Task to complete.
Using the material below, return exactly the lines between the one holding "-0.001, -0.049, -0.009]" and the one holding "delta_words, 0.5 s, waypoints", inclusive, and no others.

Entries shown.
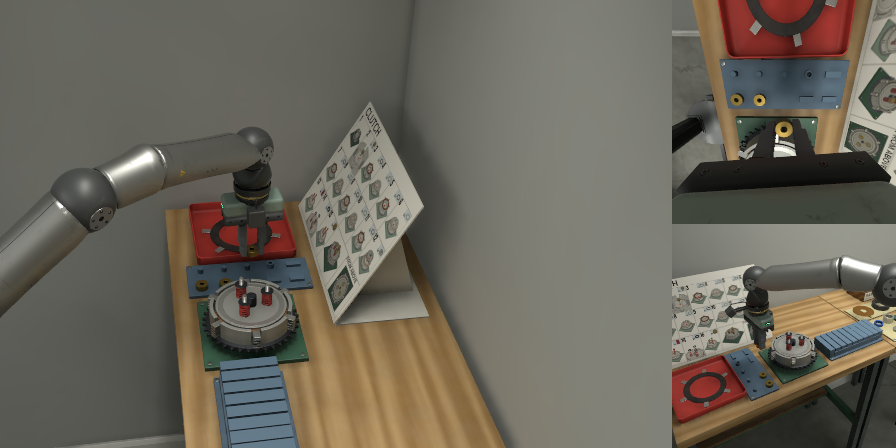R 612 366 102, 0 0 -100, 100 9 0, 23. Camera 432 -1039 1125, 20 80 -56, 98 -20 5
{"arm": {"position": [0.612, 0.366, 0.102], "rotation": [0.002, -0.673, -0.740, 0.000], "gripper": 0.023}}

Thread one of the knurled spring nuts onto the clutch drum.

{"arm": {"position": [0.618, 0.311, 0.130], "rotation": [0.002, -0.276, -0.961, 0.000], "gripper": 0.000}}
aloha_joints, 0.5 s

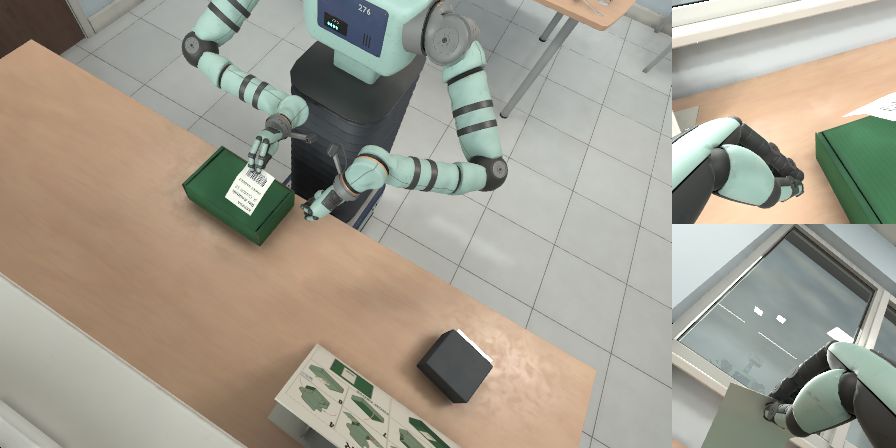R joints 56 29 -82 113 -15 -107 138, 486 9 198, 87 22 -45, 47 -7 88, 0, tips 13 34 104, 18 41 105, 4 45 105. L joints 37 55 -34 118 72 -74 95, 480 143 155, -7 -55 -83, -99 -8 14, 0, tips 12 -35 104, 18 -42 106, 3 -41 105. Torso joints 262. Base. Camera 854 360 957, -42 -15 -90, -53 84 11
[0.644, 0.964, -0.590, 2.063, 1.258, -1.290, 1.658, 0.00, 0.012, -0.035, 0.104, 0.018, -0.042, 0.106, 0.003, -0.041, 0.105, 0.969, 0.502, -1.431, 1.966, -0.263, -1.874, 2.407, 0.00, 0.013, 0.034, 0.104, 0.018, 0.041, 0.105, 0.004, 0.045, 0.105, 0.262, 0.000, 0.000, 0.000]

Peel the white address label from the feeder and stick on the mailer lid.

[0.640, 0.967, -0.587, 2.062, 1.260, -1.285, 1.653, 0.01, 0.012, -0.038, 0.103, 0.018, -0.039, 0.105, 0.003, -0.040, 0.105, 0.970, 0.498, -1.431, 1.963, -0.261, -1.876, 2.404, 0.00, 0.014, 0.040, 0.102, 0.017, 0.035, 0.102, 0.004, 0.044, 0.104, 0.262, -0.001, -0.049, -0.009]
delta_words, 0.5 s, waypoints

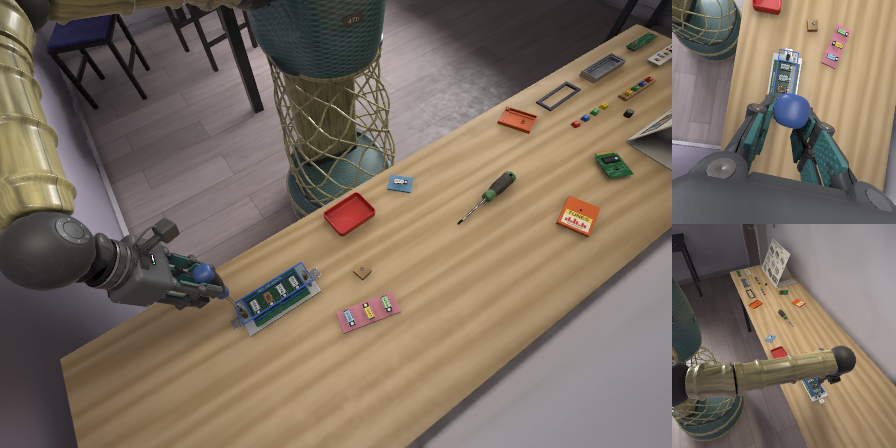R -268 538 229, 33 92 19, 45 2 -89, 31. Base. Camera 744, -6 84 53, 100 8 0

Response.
[0.640, 0.967, -0.587, 2.062, 1.260, -1.285, 1.653, 0.01, 0.012, -0.038, 0.103, 0.018, -0.039, 0.105, 0.003, -0.040, 0.105, 0.970, 0.498, -1.431, 1.963, -0.261, -1.876, 2.404, 0.00, 0.014, 0.040, 0.102, 0.017, 0.035, 0.102, 0.004, 0.044, 0.104, 0.262, -0.001, -0.049, -0.009]
delta_words, 0.5 s, waypoints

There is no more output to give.